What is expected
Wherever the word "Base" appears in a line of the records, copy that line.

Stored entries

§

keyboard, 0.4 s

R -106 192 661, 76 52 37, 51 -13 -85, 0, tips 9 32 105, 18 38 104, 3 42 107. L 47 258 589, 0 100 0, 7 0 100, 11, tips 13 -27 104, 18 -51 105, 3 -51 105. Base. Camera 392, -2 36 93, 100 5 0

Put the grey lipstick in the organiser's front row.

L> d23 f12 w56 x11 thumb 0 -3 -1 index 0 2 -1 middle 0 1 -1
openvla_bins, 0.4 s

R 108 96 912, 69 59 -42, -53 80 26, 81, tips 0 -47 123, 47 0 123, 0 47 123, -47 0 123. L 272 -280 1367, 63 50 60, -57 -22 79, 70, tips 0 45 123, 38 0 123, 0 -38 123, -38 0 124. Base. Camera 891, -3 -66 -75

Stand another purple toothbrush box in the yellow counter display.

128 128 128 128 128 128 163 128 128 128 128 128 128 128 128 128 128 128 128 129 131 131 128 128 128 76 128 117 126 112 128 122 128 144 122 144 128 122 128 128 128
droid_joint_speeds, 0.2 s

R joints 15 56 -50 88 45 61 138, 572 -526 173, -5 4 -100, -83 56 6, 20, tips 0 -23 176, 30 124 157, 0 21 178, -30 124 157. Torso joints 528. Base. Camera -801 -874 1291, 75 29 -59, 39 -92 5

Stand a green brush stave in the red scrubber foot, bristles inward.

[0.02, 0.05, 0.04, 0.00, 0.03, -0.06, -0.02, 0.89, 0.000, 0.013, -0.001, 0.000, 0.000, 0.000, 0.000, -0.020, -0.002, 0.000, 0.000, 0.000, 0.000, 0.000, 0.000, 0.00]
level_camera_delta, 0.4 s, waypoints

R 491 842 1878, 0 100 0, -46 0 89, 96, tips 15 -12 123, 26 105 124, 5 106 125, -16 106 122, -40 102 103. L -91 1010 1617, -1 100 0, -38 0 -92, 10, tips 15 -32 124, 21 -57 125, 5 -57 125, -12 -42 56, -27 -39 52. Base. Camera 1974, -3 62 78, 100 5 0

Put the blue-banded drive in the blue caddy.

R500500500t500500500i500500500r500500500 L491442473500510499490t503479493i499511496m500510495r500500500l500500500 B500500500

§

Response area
R -106 192 661, 76 52 37, 51 -13 -85, 0, tips 9 32 105, 18 38 104, 3 42 107. L 47 258 589, 0 100 0, 7 0 100, 11, tips 13 -27 104, 18 -51 105, 3 -51 105. Base. Camera 392, -2 36 93, 100 5 0
R 108 96 912, 69 59 -42, -53 80 26, 81, tips 0 -47 123, 47 0 123, 0 47 123, -47 0 123. L 272 -280 1367, 63 50 60, -57 -22 79, 70, tips 0 45 123, 38 0 123, 0 -38 123, -38 0 124. Base. Camera 891, -3 -66 -75
R joints 15 56 -50 88 45 61 138, 572 -526 173, -5 4 -100, -83 56 6, 20, tips 0 -23 176, 30 124 157, 0 21 178, -30 124 157. Torso joints 528. Base. Camera -801 -874 1291, 75 29 -59, 39 -92 5
R 491 842 1878, 0 100 0, -46 0 89, 96, tips 15 -12 123, 26 105 124, 5 106 125, -16 106 122, -40 102 103. L -91 1010 1617, -1 100 0, -38 0 -92, 10, tips 15 -32 124, 21 -57 125, 5 -57 125, -12 -42 56, -27 -39 52. Base. Camera 1974, -3 62 78, 100 5 0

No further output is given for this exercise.